Use semantic_metric with dspy.Evaluate and DSPy optimizers like dspy.MIPROv2:

from semantix.integrations.dspy import semantic_metric

metric = semantic_metric(Polite)

# With dspy.Evaluate
evaluator = dspy.Evaluate(devset=dev_data, metric=metric)
score = evaluator(my_module)

# With optimizers
optimized = dspy.MIPROv2(metric=metric, ...)(my_module, trainset=train_data)

Parameters

semantic_metric(
    intent: type[Intent] | str,
    *,
    field: str | None = None,
    judge: Judge | None = None,
    threshold: float | None = None,
) -> Callable[..., float]

Same parameters as semantic_reward.

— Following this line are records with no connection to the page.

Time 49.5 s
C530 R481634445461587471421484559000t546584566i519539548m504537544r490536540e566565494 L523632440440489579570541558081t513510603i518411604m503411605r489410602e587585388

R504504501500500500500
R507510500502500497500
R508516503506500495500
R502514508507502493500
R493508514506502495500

The returned function has the signature metric(example, pred) -> float expected by DSPy evaluators and optimizers.

How it works

The reward/metric function extracts text from the prediction's specified field (or the last field by default), evaluates it against the intent using a local NLI judge, and returns the entailment score as a float between 0.0 and 1.0.

Benchmarks

semantic_reward has been benchmarked against a 70B LLM-judge baseline (Groq Llama 3.3 70B) across two DSPy optimization tasks. Summary:

Dimension semantix (local NLI) Groq Llama 3.3 70B
Avg latency per evaluation ~15 ms ~500-900 ms
Cost per 1,000 evaluations $0 ~$0.13
API key required No Yes
Reward-agreement with Gemini 2.5 Flash proxy
BestOfN(N=5) paired win-rate

Full methodology, raw CSVs, run metadata, and notebooks (which render on GitHub): benchmarks/dspy/.

Two experiments per task

  • Reward-agreement — every judge scores every output; measure Pearson r vs Gemini 2.5 Flash (operational proxy-ground-truth).
  • Optimization-impactdspy.BestOfN(N=5) with semantix as reward_fn, vs the same loop with Groq as reward_fn. Final output scored by Flash. Report paired win/loss/tie.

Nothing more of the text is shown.